I'm pretty sure some change in skalibs v2.3.6.0 broke some types of
message handling in ucspilogd. Specifically, a computer I have running
skalibs v2.3.5.1 and s6 v2.1.6.0 is able to read messages sent via the
logger command, whereas a computer I have running skalibs v2.3.6.0 and
s6 v2.2.0.0 cannot.

ucspilogd v2.2.0.0 gives the following when I send a message via logger:
root@radon:~# logger woo
@400055c6fe44103957dc ucspilogd: fatal: unable to read from stdin:
Broken pipe

ucspilogd v2.1.6.0:
root@heliocat:~# logger woo
@400055c6fe7401034cdc 0: 0: user.notice: Aug  9 07:16:32 heliocat: woo

I initially thought it was in the handoff code between s6-ipcserverd
and ucspilogd but after stracing the s6-ipcserverd process and
following forked off children, I'm pretty sure the issue is in
ucspilogd (or, more correctly, the skalibs functions that ucspilogd
wraps since the main program hasn't changed in months).

I haven't yet dug into the skalibs code to see what changed between
those tags, or started bisecting it to find out which commit broke.
However, the difference between a functional and non-functional log
write in strace is the following:

Functional:
[pid 19388] readv(0, [{13Aug  9 07:26:07 cathexis: wo..., 8191},
{NULL, 0}], 2) = 34
[pid 19388] writev(1, [{1000: 1000: user.notice: Aug  9 ..., 55},
{NULL, 0}], 2) = 55
[pid 19388] readv(0,
[{\0\0\0\0\0\0\0\0\0\0\0\0\0\0\0\0\0\0\0\0\0\0\0\0\0\0\0\0\0\0\0\0...,
8158}, {13Aug  9 07:26:07 cathexis: wo..., 33}], 2) = 0

Dysfunctional:
[pid 31983] readv(0, [{13Aug  8 23:46:57 cathexis: wo..., 8191},
{NULL, 0}], 2) = 33
[pid 31983] readv(0,
[{\0\0\0\0\0\0\0\0\0\0\0\0\0\0\0\0\0\0\0\0\0\0\0\0\0\0\0\0\0\0\0\0...,
8159}, {13Aug  8 23:46:57 cathexis: wo, 32}], 2) = 0
[pid 31983] writev(2, [{ucspilogd: fatal: unable to read..., 57},
{NULL, 0}], 2) = 57

Some syslog messages generated via non-logger sources work, such as
auth messages. Those have the same readv, writev, readv pattern.

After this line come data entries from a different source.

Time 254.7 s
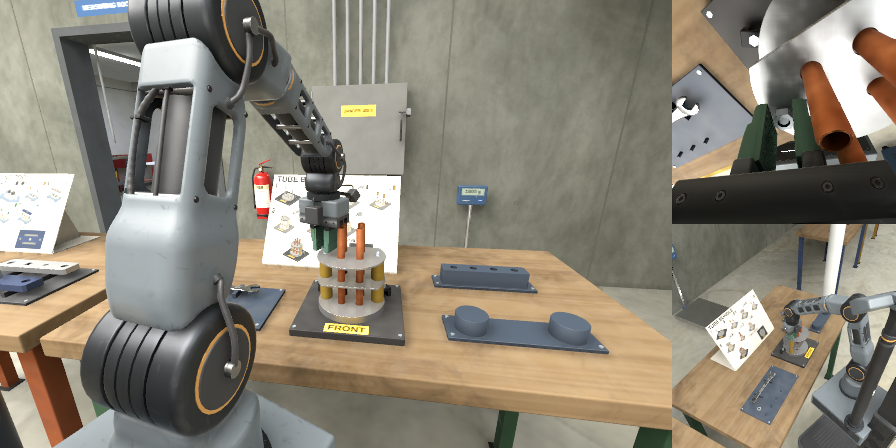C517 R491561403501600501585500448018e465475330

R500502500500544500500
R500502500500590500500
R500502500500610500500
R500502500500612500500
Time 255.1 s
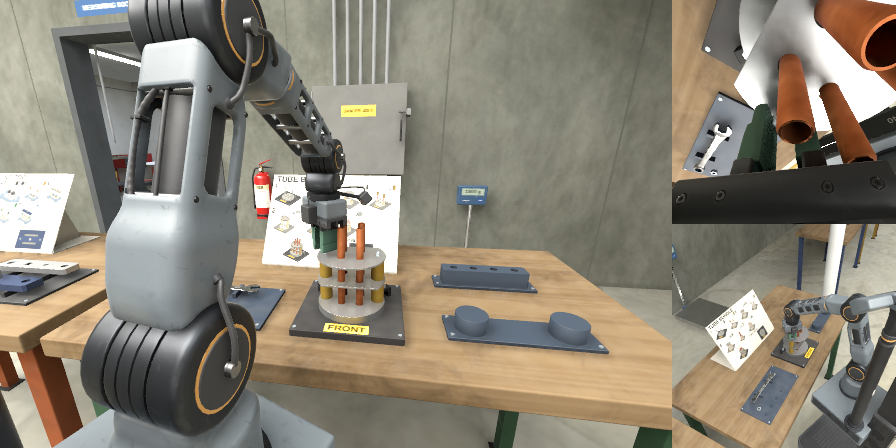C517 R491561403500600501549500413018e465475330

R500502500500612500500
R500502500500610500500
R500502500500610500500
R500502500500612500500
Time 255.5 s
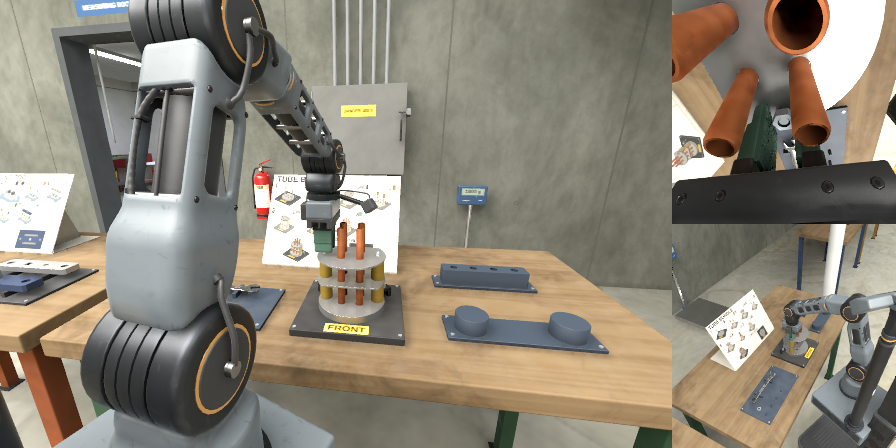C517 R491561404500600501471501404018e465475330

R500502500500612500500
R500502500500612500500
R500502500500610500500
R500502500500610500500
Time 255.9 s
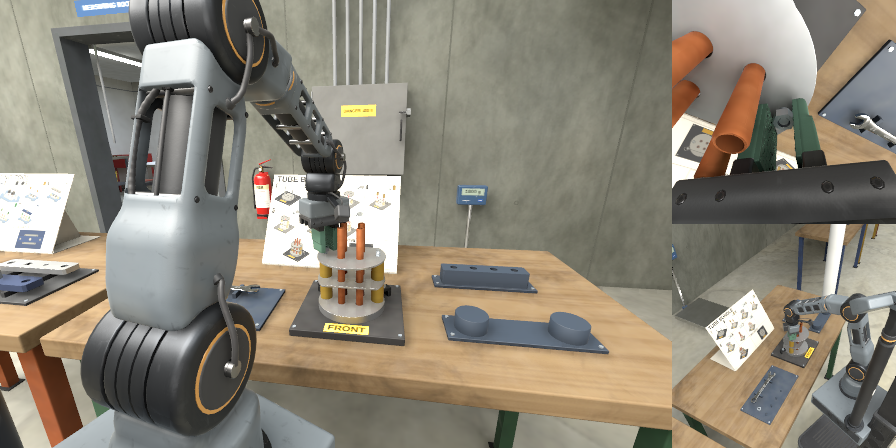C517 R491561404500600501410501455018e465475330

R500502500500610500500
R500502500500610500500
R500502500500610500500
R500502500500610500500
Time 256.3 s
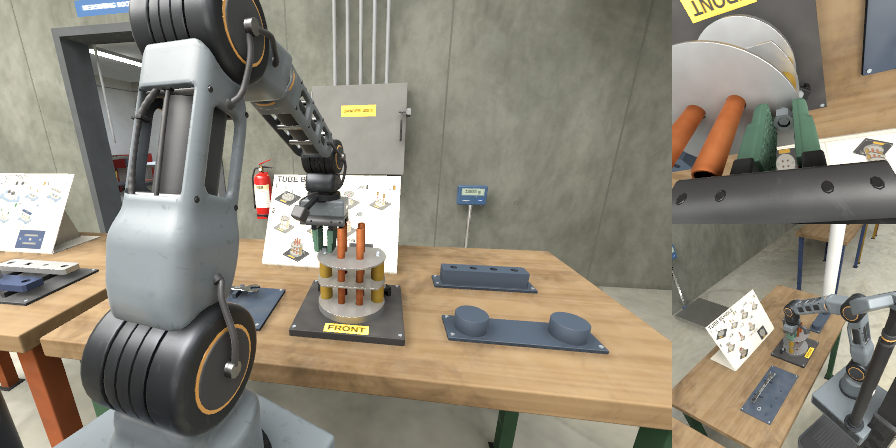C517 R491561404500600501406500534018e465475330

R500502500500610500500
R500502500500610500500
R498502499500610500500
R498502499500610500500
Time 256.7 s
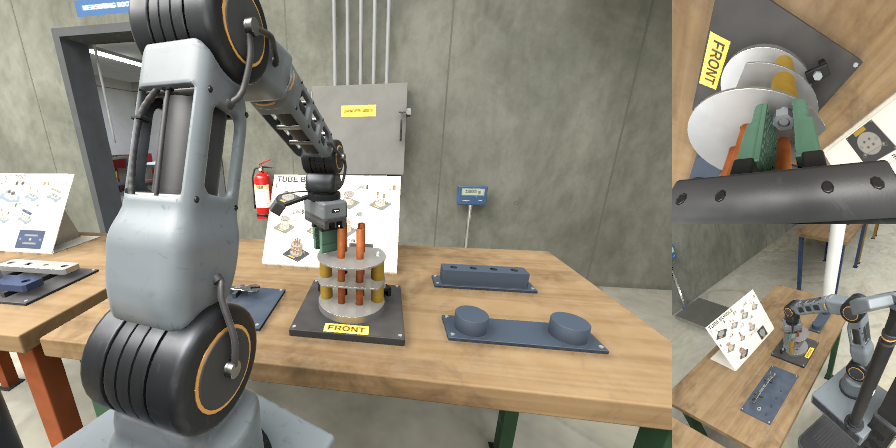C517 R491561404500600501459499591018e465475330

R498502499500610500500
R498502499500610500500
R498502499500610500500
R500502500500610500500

Let me know if you need more.

Cheers!

-- 
If the doors of perception were cleansed every thing would appear to
man as it is, infinite. For man has closed himself up, till he sees
all things thru' narrow chinks of his cavern.
  --  William Blake


Re: Bug in ucspilogd v2.2.0.0

2015-08-09 Thread Laurent Bercot

On 09/08/2015 09:27, Colin Booth wrote:

I haven't yet dug into the skalibs code to see what changed between
those tags, or started bisecting it to find out which commit broke.

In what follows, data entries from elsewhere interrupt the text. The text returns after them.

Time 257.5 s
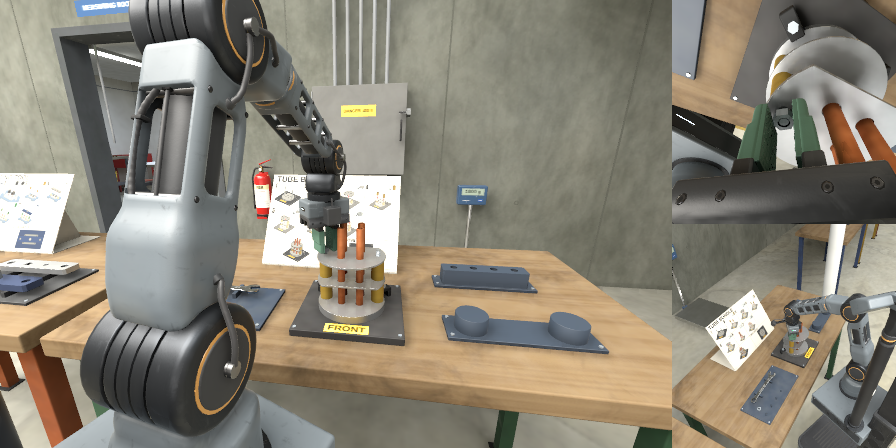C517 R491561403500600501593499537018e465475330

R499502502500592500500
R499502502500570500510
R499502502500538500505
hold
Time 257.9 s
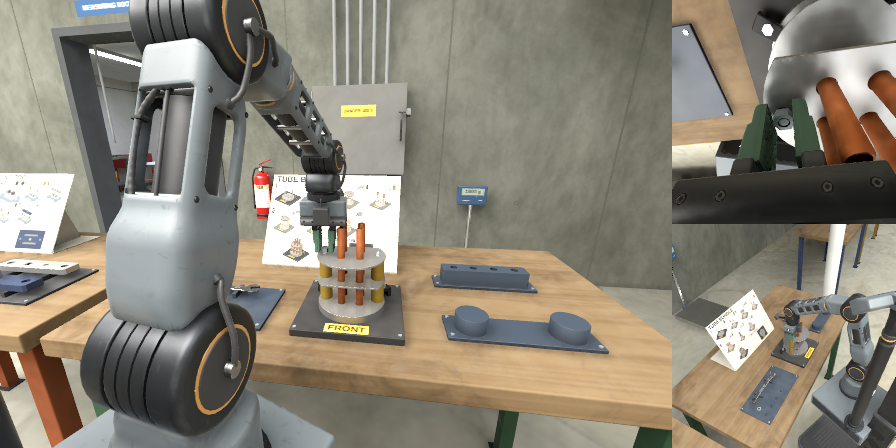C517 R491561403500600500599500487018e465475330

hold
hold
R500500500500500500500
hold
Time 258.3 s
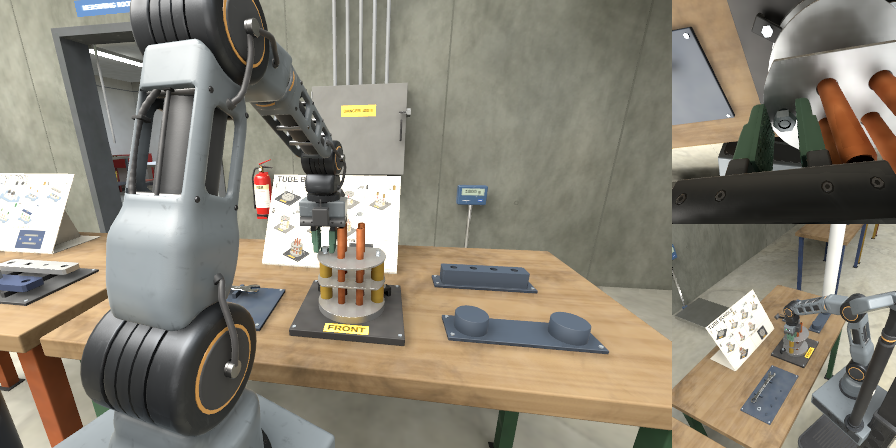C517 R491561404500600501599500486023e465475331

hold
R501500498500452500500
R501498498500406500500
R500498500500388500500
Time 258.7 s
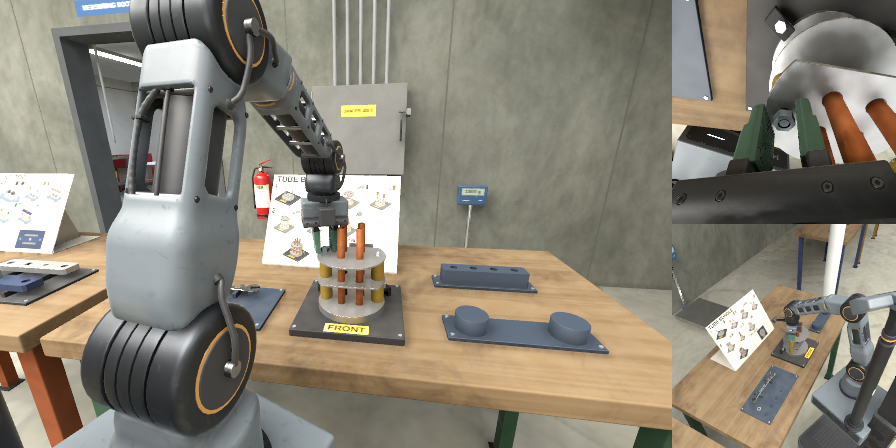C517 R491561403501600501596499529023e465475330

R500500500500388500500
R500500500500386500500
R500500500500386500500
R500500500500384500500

 The git diff between 2.3.5.1 and current HEAD is pretty small, and
there's really nothing that changed in the graph of functions
accessed by skagetlnsep(), the failing entry point.



Functional:
[pid 19388] readv(0, [{13Aug  9 07:26:07 cathexis: wo..., 8191},
{NULL, 0}], 2) = 34
(...)
Dysfunctional:
[pid 31983] readv(0, [{13Aug  8 23:46:57 cathexis: wo..., 8191},
{NULL, 0}], 2) = 33


 The path leading to the first invocation of readv() hasn't changed,
but readv() gives different results. My first suspicion is that logger
isn't sending the last character (newline or \0) in the second case
before exiting, which skagetlnsep() interprets as I was unable to
read a full line before EOF happened and reports as EPIPE.
 Are you using the same version of logger on both machines ?

 Grrr.  If logger starts sending incomplete lines, I may have to change
the ucspilogd code to accommodate it.